This issue of how we treat Juveniles in the criminal system gained steam after the 2012 Delhi Gang Rape Case, in which one of the accused was below the age of 18 and was tried differently as per the criminal law for Juveniles. Succumbing to various protests and pressure, the State finally gave in and introduced the Act, which came in force in 2016. The Act created two parallel systems and if a Juvenile was within the age group of 16-18 ("Relevant Age Group"), s/he could be tried as an adult. The move is in line with the prevalent public sentiment but I would show it falls short of a legal backing. I would like to provide a framework for a constitutional challenge to the Act.

The Act introduces a hierarchal system of offences, offences are categorised into heinous, serious and petty. A heinous offence is one with a minimum punishment of more than seven years. Serious offence has a punishment of more than three years but less than seven years and a petty offence has a punishment less than three years. As per Section 15 of the Act if a Juvenile in the Relevant Age Group commits an heinous offence and the Juvenile Justice Board ("JJB") based on a preliminary report is of the opinion that the Juvenile has the "physical and mental capacity to commit the crime" and "understands the consequences of the offence" s/he shall be tried as an adult.

As per section 18 of the Act if Juvenile in the Relevant Age Group is not to be tried as an adult then the trial would take place in the JJB as per the procedure laid down for a summons trial in Cr.P.C. Further the harshest order that JJB can order is to send the Juvenile to a special home for a maximum period of three years where s/he would be provided with reformative services. Only in an exceptional circumstance the Juvenile is to be sent to a place of safety.
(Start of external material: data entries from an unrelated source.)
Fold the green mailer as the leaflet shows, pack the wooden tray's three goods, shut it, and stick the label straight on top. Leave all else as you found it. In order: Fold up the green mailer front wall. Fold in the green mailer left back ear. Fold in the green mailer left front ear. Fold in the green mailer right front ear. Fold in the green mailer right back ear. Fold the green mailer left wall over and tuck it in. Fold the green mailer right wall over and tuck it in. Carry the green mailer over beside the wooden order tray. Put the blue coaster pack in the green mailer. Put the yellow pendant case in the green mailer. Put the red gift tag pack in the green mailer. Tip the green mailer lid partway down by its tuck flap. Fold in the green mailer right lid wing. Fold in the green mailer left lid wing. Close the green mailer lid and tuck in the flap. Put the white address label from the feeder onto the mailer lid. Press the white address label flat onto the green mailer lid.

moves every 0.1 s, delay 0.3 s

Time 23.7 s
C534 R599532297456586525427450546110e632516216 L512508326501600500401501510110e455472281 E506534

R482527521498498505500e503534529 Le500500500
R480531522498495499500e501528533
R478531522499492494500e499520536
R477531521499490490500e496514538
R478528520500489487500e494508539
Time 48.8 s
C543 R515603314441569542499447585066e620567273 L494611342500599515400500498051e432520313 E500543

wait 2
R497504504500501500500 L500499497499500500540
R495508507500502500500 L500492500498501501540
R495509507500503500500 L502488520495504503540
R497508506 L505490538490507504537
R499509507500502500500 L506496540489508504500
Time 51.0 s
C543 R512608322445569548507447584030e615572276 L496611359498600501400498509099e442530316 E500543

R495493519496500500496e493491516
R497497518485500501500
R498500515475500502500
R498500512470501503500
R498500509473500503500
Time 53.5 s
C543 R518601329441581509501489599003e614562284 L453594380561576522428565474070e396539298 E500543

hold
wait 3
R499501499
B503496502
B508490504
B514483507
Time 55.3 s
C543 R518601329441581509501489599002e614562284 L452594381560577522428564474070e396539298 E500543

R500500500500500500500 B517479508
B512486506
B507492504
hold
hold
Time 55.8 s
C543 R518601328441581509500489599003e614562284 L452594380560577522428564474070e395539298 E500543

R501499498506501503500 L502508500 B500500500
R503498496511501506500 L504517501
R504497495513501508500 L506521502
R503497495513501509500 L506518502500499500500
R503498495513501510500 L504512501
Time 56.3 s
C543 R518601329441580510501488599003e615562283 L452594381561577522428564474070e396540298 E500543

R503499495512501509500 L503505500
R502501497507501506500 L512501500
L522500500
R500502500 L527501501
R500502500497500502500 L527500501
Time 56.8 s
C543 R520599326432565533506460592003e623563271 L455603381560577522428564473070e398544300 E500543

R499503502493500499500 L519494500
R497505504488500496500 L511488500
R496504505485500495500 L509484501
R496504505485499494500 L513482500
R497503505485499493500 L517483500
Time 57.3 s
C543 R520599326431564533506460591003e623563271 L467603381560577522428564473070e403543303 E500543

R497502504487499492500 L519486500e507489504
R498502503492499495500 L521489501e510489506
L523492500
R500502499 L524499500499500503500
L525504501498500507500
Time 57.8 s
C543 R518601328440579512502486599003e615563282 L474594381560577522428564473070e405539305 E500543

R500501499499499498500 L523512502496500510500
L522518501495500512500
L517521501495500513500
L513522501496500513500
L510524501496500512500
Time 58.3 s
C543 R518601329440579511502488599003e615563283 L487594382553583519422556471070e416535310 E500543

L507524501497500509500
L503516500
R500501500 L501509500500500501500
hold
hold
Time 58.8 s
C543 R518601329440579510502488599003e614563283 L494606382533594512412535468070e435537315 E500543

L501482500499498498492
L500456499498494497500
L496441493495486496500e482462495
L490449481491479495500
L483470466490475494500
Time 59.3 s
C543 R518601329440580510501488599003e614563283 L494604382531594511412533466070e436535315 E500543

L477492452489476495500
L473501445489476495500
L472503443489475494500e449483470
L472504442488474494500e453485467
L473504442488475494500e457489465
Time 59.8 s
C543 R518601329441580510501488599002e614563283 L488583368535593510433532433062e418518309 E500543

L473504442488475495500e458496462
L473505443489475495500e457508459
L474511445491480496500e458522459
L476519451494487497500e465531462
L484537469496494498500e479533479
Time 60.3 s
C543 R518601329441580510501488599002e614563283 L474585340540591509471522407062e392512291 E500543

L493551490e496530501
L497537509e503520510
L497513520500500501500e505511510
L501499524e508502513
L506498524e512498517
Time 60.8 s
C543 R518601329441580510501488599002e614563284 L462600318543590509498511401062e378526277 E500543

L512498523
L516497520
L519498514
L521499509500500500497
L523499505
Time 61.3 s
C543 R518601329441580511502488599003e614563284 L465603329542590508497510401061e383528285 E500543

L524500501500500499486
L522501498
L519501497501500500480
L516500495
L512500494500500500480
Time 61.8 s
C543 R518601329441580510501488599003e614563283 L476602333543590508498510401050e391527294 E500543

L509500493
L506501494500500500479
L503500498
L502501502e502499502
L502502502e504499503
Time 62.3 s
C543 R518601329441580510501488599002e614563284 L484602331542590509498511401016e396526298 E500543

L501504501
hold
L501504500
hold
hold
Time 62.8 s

On the other if a Juvenile is to be tried as an adult the trial would take place in the Children's Court, following all provisions of Cr.P.C. Further, if the accused is found to be guilty, s/he would be sentenced to a place of safety till the age of 21 and after attaining the age of 21 if the Children's Court is of the opinion that the Juvenile is not able to be a "contributing member" of the society than to complete the rest of the term the Juvenile will be sent to jail. Therefore, the two procedures set out are completely in contrast with each other. The whole procedure of trial and the sentencing is different. When being tried as a Juvenile the Act focuses on reform but for an adult it focuses on retribution. The harshest sentence while being tried as a child will be the minimum sentence when being tried as an adult.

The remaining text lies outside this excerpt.